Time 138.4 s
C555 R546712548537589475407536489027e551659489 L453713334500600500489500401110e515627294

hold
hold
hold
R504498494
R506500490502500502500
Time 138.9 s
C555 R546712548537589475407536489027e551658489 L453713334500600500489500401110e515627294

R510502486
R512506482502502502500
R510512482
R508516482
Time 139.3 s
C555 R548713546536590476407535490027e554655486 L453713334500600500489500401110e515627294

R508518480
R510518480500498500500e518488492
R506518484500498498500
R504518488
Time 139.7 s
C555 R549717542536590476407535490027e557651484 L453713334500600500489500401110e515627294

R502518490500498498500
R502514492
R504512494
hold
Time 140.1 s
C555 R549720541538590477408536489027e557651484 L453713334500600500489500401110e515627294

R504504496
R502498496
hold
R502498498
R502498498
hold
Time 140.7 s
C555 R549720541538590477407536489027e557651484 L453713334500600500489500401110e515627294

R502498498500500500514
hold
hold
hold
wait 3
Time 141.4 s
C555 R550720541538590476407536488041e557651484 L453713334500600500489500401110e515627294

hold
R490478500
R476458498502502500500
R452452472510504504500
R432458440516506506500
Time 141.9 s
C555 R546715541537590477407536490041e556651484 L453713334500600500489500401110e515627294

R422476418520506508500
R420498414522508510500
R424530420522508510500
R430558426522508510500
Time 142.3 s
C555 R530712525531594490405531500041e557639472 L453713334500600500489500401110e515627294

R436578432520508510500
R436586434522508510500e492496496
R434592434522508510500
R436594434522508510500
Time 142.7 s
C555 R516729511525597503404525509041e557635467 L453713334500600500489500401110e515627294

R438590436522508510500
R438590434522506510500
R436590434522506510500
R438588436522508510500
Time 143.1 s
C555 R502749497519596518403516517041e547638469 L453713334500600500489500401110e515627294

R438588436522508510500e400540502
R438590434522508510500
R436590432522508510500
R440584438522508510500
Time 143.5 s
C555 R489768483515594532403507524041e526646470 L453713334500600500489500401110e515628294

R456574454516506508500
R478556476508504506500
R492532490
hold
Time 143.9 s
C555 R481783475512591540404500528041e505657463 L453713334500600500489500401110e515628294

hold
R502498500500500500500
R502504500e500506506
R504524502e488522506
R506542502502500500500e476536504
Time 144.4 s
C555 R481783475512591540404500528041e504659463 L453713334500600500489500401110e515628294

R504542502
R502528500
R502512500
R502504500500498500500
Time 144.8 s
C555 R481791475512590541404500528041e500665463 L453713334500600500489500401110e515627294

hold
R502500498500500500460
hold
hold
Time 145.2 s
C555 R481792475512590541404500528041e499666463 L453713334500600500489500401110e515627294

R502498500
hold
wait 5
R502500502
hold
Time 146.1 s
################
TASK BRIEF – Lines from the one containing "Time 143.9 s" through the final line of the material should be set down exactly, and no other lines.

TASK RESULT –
Time 143.9 s
C555 R481783475512591540404500528041e505657463 L453713334500600500489500401110e515628294

hold
R502498500500500500500
R502504500e500506506
R504524502e488522506
R506542502502500500500e476536504
Time 144.4 s
C555 R481783475512591540404500528041e504659463 L453713334500600500489500401110e515628294

R504542502
R502528500
R502512500
R502504500500498500500
Time 144.8 s
C555 R481791475512590541404500528041e500665463 L453713334500600500489500401110e515627294

hold
R502500498500500500460
hold
hold
Time 145.2 s
C555 R481792475512590541404500528041e499666463 L453713334500600500489500401110e515627294

R502498500
hold
wait 5
R502500502
hold
Time 146.1 s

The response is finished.